Petition to recall Dinosaur mayor declared sufficient
A petition filed Thursday to recall Dinosaur Mayor Richard Blakely was found sufficient by interim Town Clerk Tamara Long. The petition was submitted with 51 signatures, with three found invalid. Only 43 signatures were needed to make the petition sufficient.
The petition was denied the first time it was submitted because it hadn’t been notarized.
The recall effort originated with former town trustee Mike Christoff who has accused Blakely of not enforcing town ordinances, not using proper procedure at town meetings, improper hiring and firing procedures, refusal to reconcile problems concerning property in the town, not supporting the town police department and not fulfilling his duties after taking an oath to represent the Town of Dinosaur.

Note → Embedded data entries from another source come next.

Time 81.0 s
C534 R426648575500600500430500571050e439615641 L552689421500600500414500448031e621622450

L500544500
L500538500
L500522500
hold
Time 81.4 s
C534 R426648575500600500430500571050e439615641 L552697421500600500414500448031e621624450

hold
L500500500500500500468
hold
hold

Blakely has denied the allegations.
According to state statute concerning municipal recall procedures, Blakely, or any other Dinosaur resident has 15 days to protest the petition. Blakely said he is looking into a protest on the basis the signatures were obtained unethically.

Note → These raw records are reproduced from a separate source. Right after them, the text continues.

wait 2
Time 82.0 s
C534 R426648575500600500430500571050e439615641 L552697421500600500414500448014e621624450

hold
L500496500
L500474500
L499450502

“I’ve been told by some who signed the petition they were misled,” Blakely said. “They were told the petition was for raising the street.”
Blakely said there were six or seven people who complained they were misled because the front page citing the reasons for the petition and the basis for recall was folded under. Some members of the Town Council have asked people if they were misled in signing the petition, Blakely said.

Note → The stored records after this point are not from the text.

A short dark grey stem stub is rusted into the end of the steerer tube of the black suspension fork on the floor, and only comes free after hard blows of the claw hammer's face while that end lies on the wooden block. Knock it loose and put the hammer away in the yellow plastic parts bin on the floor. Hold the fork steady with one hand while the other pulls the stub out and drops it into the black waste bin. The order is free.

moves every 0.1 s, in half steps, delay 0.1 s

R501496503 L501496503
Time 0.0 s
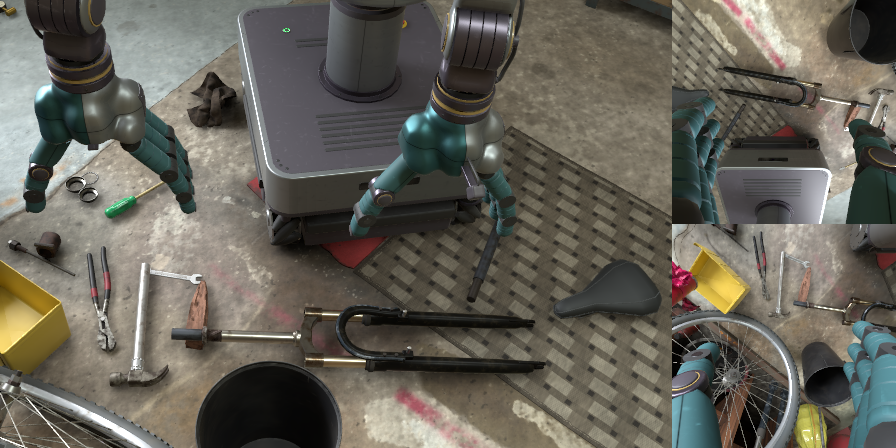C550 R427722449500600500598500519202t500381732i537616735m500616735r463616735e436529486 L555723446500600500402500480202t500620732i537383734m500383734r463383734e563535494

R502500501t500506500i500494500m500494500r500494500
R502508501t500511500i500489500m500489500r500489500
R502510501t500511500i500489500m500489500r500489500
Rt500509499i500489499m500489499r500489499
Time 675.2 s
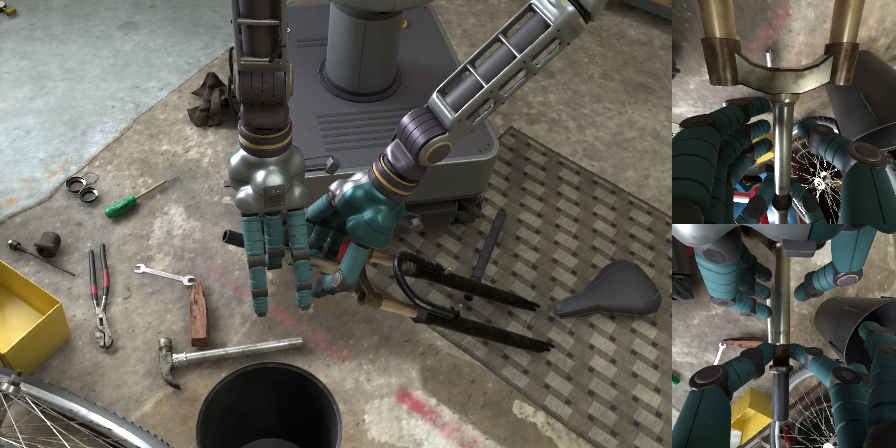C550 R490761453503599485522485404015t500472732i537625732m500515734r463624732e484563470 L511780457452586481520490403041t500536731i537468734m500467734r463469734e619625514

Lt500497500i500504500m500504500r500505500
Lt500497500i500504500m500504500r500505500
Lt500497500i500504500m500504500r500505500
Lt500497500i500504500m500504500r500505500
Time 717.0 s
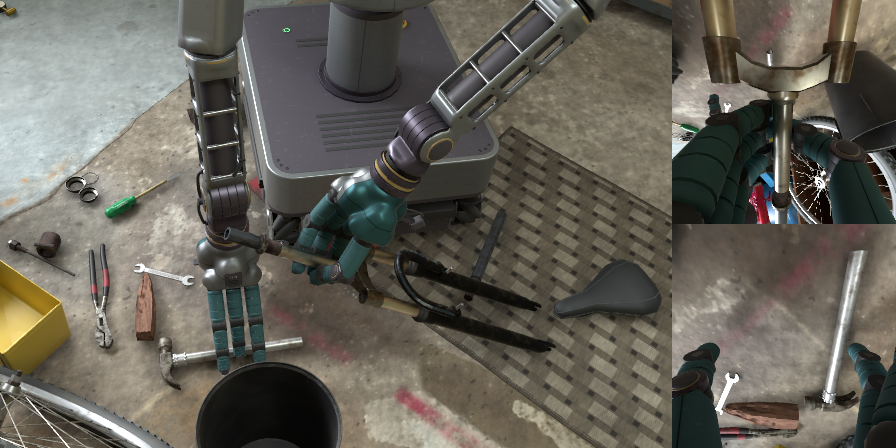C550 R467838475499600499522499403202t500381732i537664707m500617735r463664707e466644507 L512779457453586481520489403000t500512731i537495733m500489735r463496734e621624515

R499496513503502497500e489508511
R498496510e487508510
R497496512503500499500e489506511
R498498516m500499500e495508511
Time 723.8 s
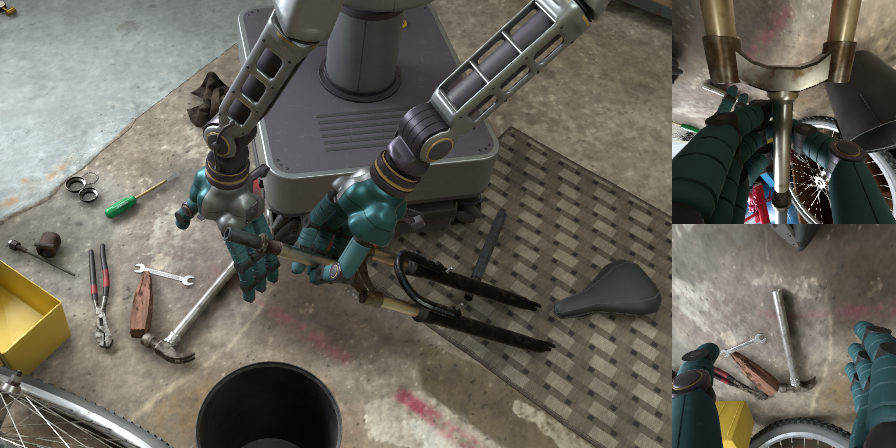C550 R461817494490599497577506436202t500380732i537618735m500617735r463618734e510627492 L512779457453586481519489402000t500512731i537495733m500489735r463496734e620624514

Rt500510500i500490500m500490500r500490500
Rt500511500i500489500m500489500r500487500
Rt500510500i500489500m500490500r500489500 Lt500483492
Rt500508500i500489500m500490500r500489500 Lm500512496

Christoff said that is untrue and he made every person read the allegations before signing the petition. He said people are afraid because Blakely, in his position as mayor, was intimidating to them. If Blakely does file a protest, Christoff will argue people who signed the petition and want their signatures removed were intimidated.
“If it goes to a hearing, I’m going to bring up the intimidation factor,” Christoff said.
He said several people have told him they were spoken to by Blakely or other members of the Town Council.
According to state statute, the town has five days after the sufficiency of a petition has been filed to file notice of an election. The election must be held between 45 days and 75 days after the petition is filed. The law is not clear on how the process will be impacted if a protest is filed. Neither Blakely or Long could say and the town attorney is out until Wednesday.
If a protest is launched, a copy of it must be mailed to the petition circulators and a hearing must be scheduled within five to 10 days after the copy is mailed.
Christoff thinks protesting the recall is wasted effort on Blakely’s part.
“If he thinks he did such a good job, then he should just go through the elections,” he said. “He should either resign or withstand election. If it was me, I’d just leave, but him, he’s got to pick at it.”
Long said she has not made any preparations for an election and is not sure there are any plans to prepare for an election.
According the Blakely, the recall is caused by people with too much time on their hands.
“Some people have all the time in the world to dream these things up,” he said. “(Christoff) made the brag of getting 75 names on the petition easily and he’s quite a way from that.”
Blakely is one year and seven months into his second term as mayor. He was elected in April, 1998, after earning 110 votes while his opponent, Cletis Sands, earned 61.